Energy leaders from some developing countries in Africa and Asia, many of which have economies that heavily rely on fossil fuel extraction, are once again asking that their nations be left out of the push to transition the world to renewable energy. It’s a situation that raises questions over what a “just transition” should look like and whether wealthy countries, which are historically responsible for the majority of the world’s greenhouse gas emissions, are pulling their fair share of weight in that effort.
At CERAWeek—the annual global energy conference hosted in Houston this week—leaders from Nigeria, Equatorial Guinea and Malaysia reiterated that their countries are least responsible for climate change, and that expecting them to transition to clean energy at this point would be unfair and detrimental to their economies’ development.
“We are still in transition from firewood to gas,” Timipre Sylva, Nigeria’s oil minister, said at the conference. “Please allow us to continue with our own transition.”
“They want all of us, including those of us without food, to carry the burden of transition,” Bala Wunti, general manager of the country’s state-owned oil company, added.
The comments highlight just how complicated the debate over transitioning the world to renewable energy has become and signals that issues surrounding that debate could drive a real wedge into next year’s global climate talks in Sharm El-Sheikh, Egypt.
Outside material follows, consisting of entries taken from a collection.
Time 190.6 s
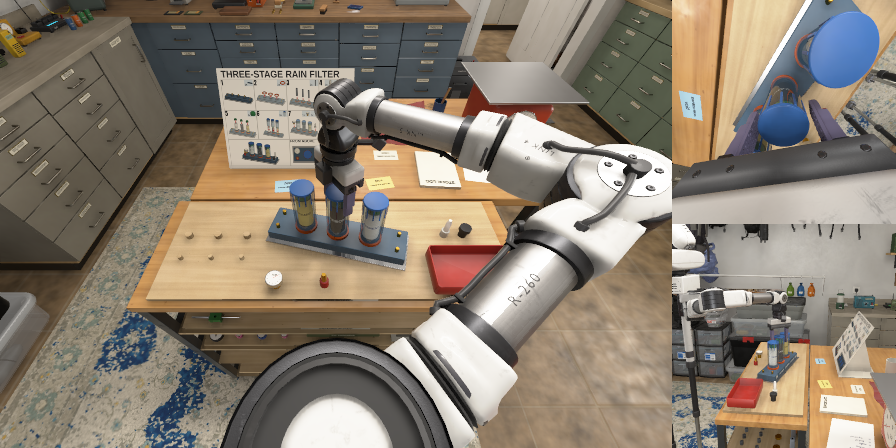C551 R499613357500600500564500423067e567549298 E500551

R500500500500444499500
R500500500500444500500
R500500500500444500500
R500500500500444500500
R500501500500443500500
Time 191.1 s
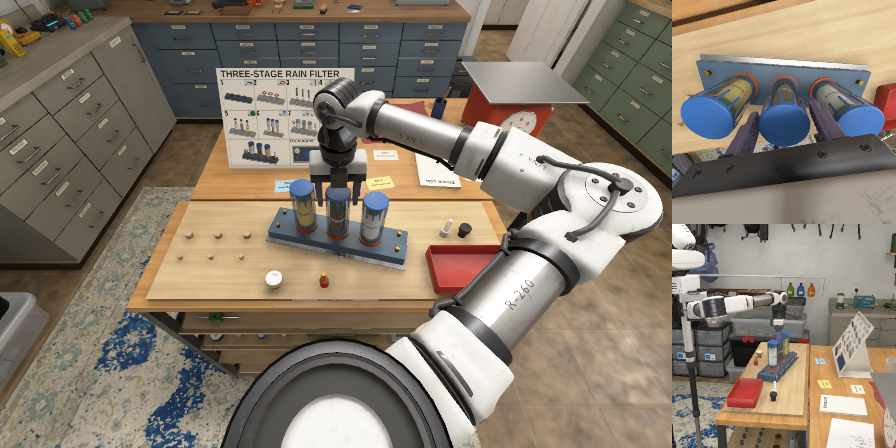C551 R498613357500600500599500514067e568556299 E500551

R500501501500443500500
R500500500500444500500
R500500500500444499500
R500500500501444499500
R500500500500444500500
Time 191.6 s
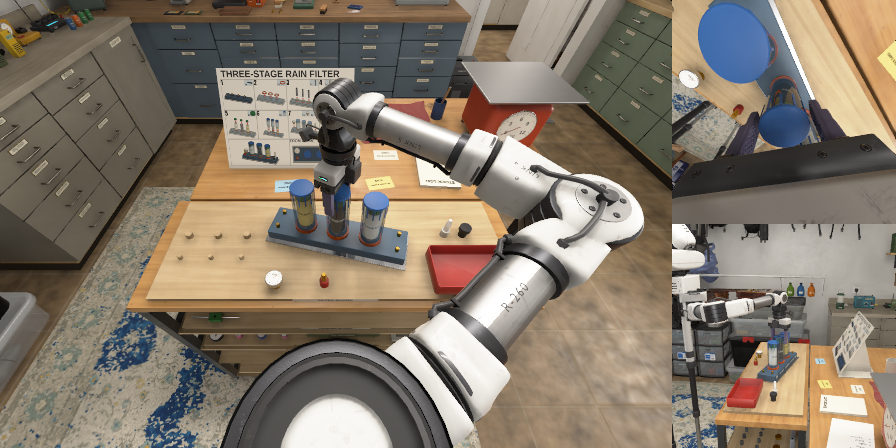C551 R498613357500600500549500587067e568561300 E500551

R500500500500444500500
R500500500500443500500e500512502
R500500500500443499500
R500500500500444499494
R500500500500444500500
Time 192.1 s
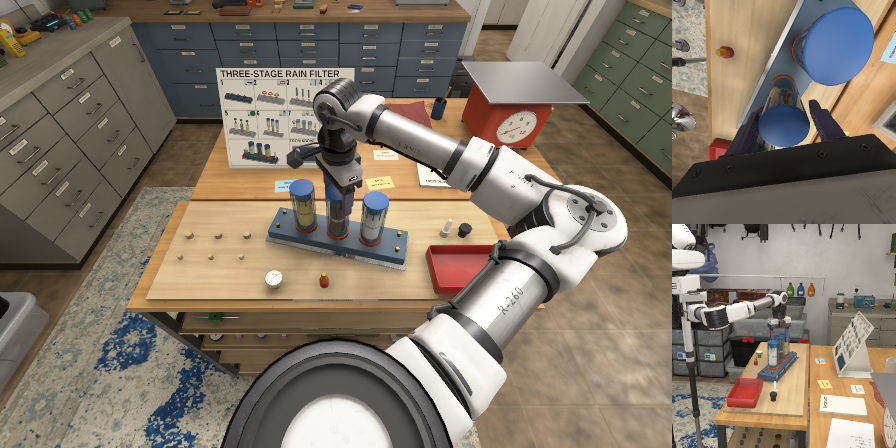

Nigeria, like a handful of other developing nations in Africa, Asia and South America, is highly dependent on fossil fuels for revenue. But there’s another issue that affects more countries: Some 900 million people in the world, most of them in Africa, still have no access to energy for basic needs, Sylva said. Many leaders don’t want to be constrained in their ability to supply power to their populations from the cheapest, most reliable options, including in cases where that option would be natural gas.
Countries like the United States, Canada and Russia have long benefited economically from their exports of fossil fuels. But poorer countries that haven’t had the same opportunity to tap the oil reserves beneath their own lands for profit, such as Malaysia, Ghana and Guyana, have said for years that they can’t be expected to give up the chance to also benefit from an oil and gas market that has helped to make so many developed countries rich.
Some African nations, like Equatorial Guinea, are highly dependent on revenues from oil and gas production and could face real financial trouble if their ability to sell those products is constrained.
Behind this is a concern that hundreds of millions of people lack access to energy, and that sub-Saharan African nations in particular account for a tiny fraction of greenhouse gas emissions, and an even smaller portion of historical emissions, said Nicholas Kusnetz, ICN’s oil and gas reporter. There’s a sense that wealthy countries pressuring less developed ones to transition away from fossil fuels, including efforts to cut off international finance for fossil fuel development, is therefore unjust, he added.
“The point is that building a handful of natural gas power plants will make a negligible impact on the climate, and any increase in emissions should be made up for by wealthy nations cutting their own,” Kusnetz said, reporting this week from the Houston conference.
Developed countries, including the United States, Canada, Japan and much of western Europe, make up just 12 percent of the global population today but are responsible for 50 percent of all the planet-warming greenhouse gases released from fossil fuels and industry over the past 171 years. And just 38 of the world’s richest nations account for more than two-thirds of the world’s oil demand.
Yet it’s the world’s poorest countries, and particularly developing nations in the Global South, that feel the consequences of climate change the most. The small island nations of Kiribati, for example, could see as much as two thirds of its land mass swallowed by the ocean by the end of the century if the sea level rises by just 3 feet. And in Madagascar, one of the poorest countries in the world, more than 1 million people are on the brink of famine, in part because climate change is exacerbating drought conditions.
In fact, the latest IPCC report, which evaluates research around the world regarding the state of global warming, shows more clearly than ever how greenhouse gas emissions from a minority of people in developed countries are driving deadly climate extremes like heat waves and droughts, while poorer Black and Brown people in developing countries disproportionately bear the impacts, including deaths, property destruction, famines and displacement, ICN’s Bob Berwyn reported.
Further complicating energy transition debates in many developing countries with abundant fossil fuel reserves is what economists call the “resource curse.” That’s when discovering a valuable resource like gold or oil, which should benefit residents, ends up harming the public, such as leading to conflict, corruption, poverty and poor health outcomes.
Rich nations have tried responding to these complex realities by offering to help poorer nations in their efforts to adapt to the climate crisis. In 2009, the world’s wealthiest nations pledged to give poorer nations $100 billion a year to adapt to climate change, starting in 2020. That promise, however, has so far come up short.
But on Wednesday, U.S. special envoy for climate change John Kerry said that next year would be the year the United States and other wealthy countries fulfilled their promise. “We’re just a little bit shy of it for 2022,” Kerry told members of the United Nations Security Council. “It is absolutely clear we will have it for 2023. I still think we can get it for 2022.”
That’s it this week for Today’s Climate. Thanks for reading and I’ll be back in your inbox next Tuesday.